Московские тетради (Дневники 1942-1943) | страница 6
Зашли Ливановы и Бабочкин, — Бабочкин послезавтра летит в Ленинград, везут картину «Ленинградцы». Он в хаки.
[…] Пришли Пастернак, Ливанов и Бажан. Какие все разные! Пастернак хвалил Чистополь и говорил, что литературы не существует, т. к. нет для нее условий и хотя бы небольшой свободы. Как всегда, передать образность его суждений невозможно — он говорил и о замкнутости беллетристики и о том, что государство — война — человек — слагаемые, страшные по-разному.
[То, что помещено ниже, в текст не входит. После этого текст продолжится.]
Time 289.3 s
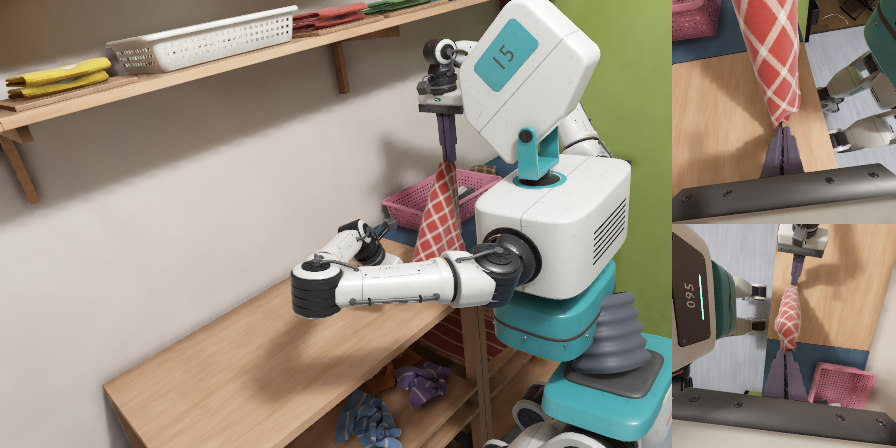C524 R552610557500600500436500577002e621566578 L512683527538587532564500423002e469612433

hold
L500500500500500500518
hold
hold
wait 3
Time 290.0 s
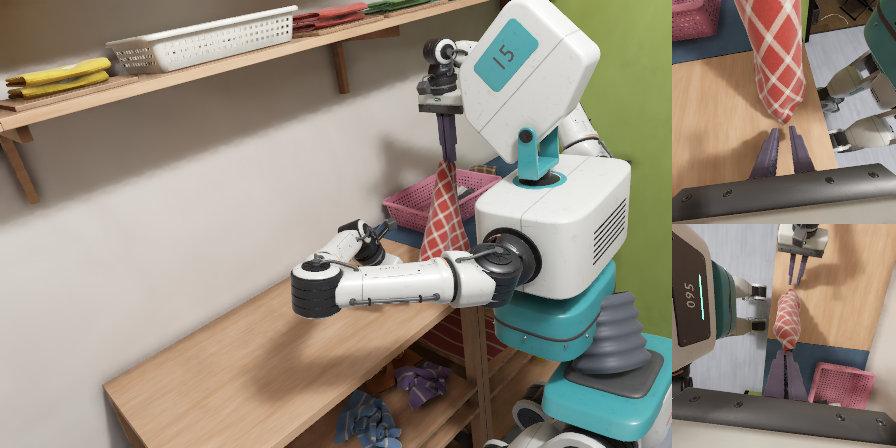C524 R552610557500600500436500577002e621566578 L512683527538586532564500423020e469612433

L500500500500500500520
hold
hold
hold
Ливанов — о Западе, о кино, о том, что человек Запада противопоставляет себя миру, а мы, наоборот, растворяемся в миру.[…] Бажан — о партизанах, о борьбе на Украине. […] Затем Пастернак заторопился, боясь опоздать на трамвай, было уже одиннадцать, — и ушел, от торопливости ни с кем не простившись. Бажан сказал:
— Я давно мечтал увидеться с Пастернаком, а сейчас он разочаровал меня. То, что он говорил о литературе, — правда, редакторы стали еще глупее, недоедают что ли, но разве можно сейчас думать только о литературе? Ведь неизбежно после войны все будет по-другому.
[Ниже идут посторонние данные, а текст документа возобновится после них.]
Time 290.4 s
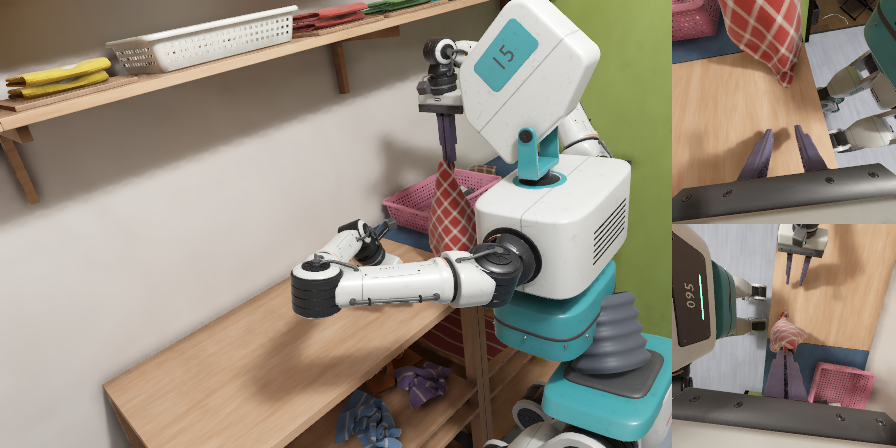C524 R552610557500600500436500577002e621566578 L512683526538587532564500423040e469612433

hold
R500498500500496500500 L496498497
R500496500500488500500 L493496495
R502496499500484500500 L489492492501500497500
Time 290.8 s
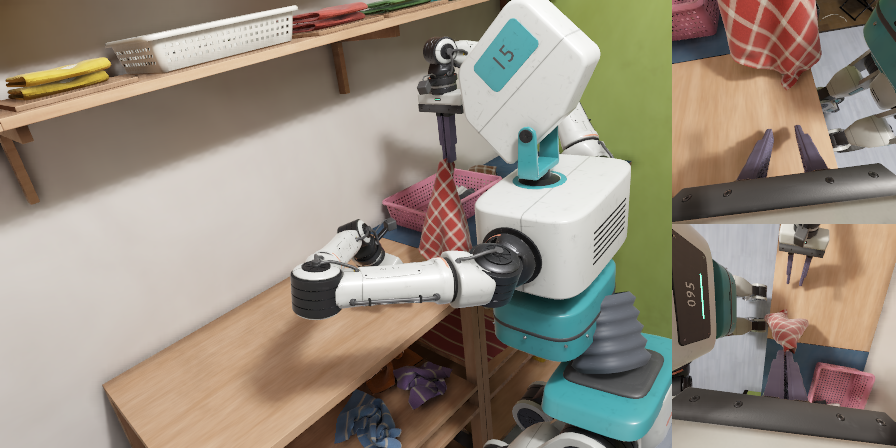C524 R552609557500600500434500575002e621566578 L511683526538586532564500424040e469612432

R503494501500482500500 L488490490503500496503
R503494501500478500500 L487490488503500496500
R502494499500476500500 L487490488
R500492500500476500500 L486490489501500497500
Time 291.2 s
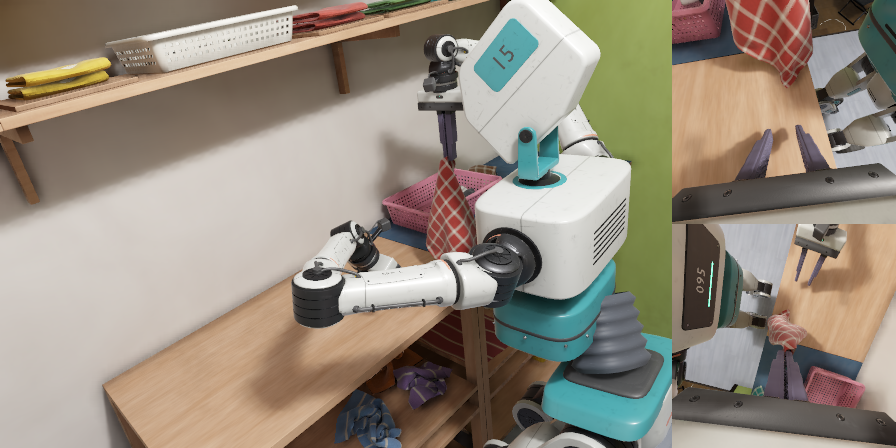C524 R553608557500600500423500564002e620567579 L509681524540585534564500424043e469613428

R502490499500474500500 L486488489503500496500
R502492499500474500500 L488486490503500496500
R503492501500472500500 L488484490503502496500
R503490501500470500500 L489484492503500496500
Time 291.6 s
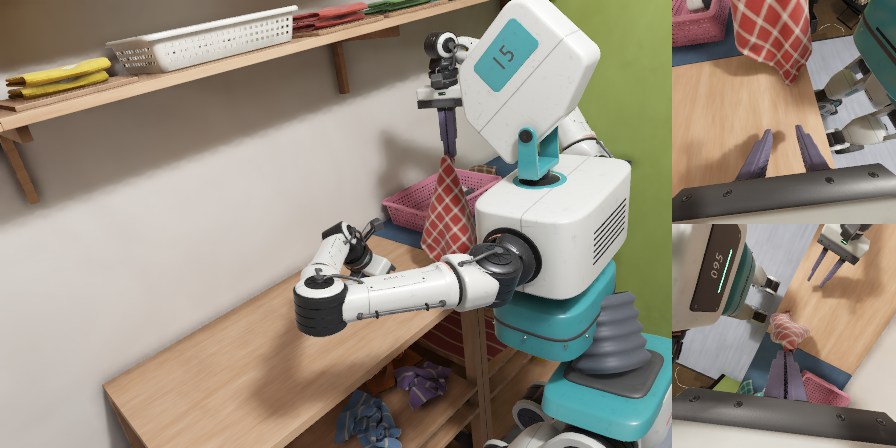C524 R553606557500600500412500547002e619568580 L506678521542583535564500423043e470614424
Неизбежно ли? Бажан и не замечает, как он говорит устами газетчика, дело в том, что Пастернака мучают вопросы не только литературы, но и искусства вообще. Как иначе? Слесарь и во время войны должен думать о слесарной работе, а писатель тем более.
5 ноября. Четверг
[…] Капица сказал на собрании академиков, где обсуждалась книга «25 лет советской науки» — было неинтересно. Нам незачем хвастаться, лучше, если б о нас писали другие. Вот если б о советской науке написали бы иностранные ученые, это было бы полезно и им и нам. Он же сказал: «У нас держатся за хвост факта. А в газете факт должен быть особенный. Например, если вас укусила собака — это не газетный факт. А вот если вы укусили собаку — это уже интересно. Если собака укусила премьера — это любопытно, а если премьер укусил собаку — это уже сенсация!»
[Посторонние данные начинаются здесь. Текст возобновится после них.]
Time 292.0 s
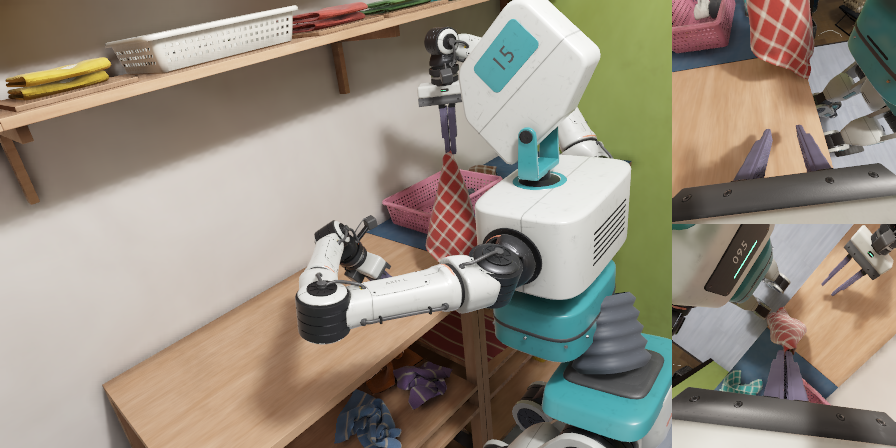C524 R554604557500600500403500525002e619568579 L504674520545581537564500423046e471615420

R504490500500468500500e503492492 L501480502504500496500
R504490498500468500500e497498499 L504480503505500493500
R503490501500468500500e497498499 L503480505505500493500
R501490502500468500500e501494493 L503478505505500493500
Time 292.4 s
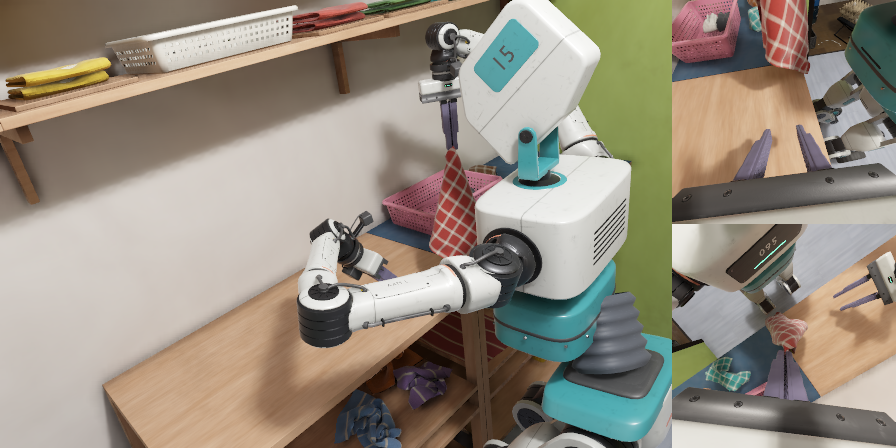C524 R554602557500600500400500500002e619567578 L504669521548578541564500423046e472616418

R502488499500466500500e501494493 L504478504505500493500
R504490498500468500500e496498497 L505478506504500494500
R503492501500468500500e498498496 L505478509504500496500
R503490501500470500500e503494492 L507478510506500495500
[…] Москва? Она странная, прибранная и такая осторожная, словно из стекла. Из-за дороговизны водки, а главное — отсутствия ее — совершенно нет пьяных. Дни, до сегодня, стояли солнечные и теплые. Я обошел много улиц, но ни у одного дома не встретил стоящих и беседующих людей, которых всегда было так много в Москве. Так как продуктов мало и все они истребляются, то улица чистая — нет даже обрывка бумаги. Возле нашего дома на Лаврушинском бомбой отломило угол школы. Сила воздушной волны была такова, что погнуло решетку, прутья которой отстоят довольно далеко друг от друга.